For insurers, the message is clear: pursuing a subrogated claim based on a contract may also require accepting its dispute resolution framework, including arbitration. For third parties, arbitration clauses are not merely shields — they can be used offensively to require arbitration, even where the counterparty is a non-signatory insurer. Drafting contracts with this in mind is increasingly essential, particularly in cross-border, high-value commercial arrangements.

It is established law that where a non-contractual party i.e. an insurer acquires rights under a contract between two other parties, as in the case of contracts of insurance by way of subrogation. Where the contract contains an arbitration agreement, the non-contractual party can only pursue a claim in arbitration to the exclusion of other forums.
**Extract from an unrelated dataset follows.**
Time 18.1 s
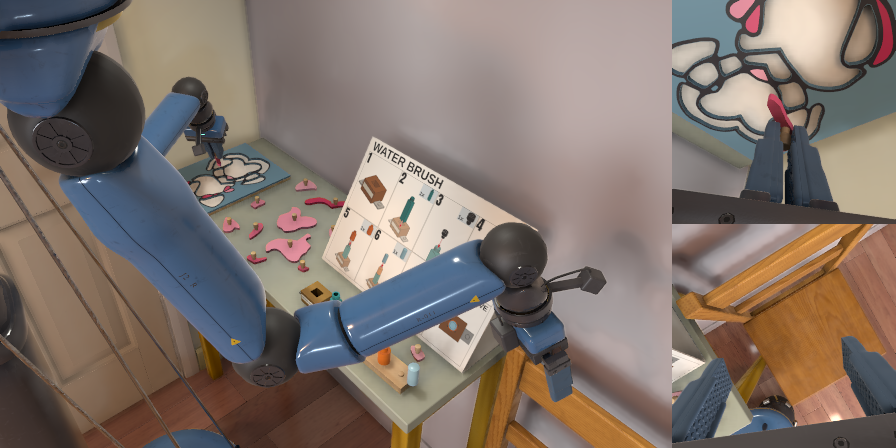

To avoid pitfalls, insurers should understand the practical implications:

  1. For Insurers: When pursuing subrogated claims, insurers should anticipate potential arbitration obligations inherited from the insured's contracts.​
  2. For Third Parties: Entities facing claims from subrogated insurers can often compel arbitration, provided the original contract with the insured contained an arbitration clause.​
  3. For Contract Drafters: Clearly articulating arbitration clauses and considering their applicability to successors and assigns can preempt jurisdictional disputes.​

Final Thought

Arbitration agreements travel with the rights they govern. Where an insurer’s rights are derivative of the insured’s, those rights — and the arbitration obligations that come with them — can be enforced by and against third parties. As international arbitration continues to expand into insurance recovery disputes, these principles will only grow in importance.

In conclusion, while third parties may raise jurisdictional objections against subrogated insurers in arbitration proceedings, prevailing legal principles and case law across multiple jurisdictions support the enforceability of arbitration clauses in such contexts.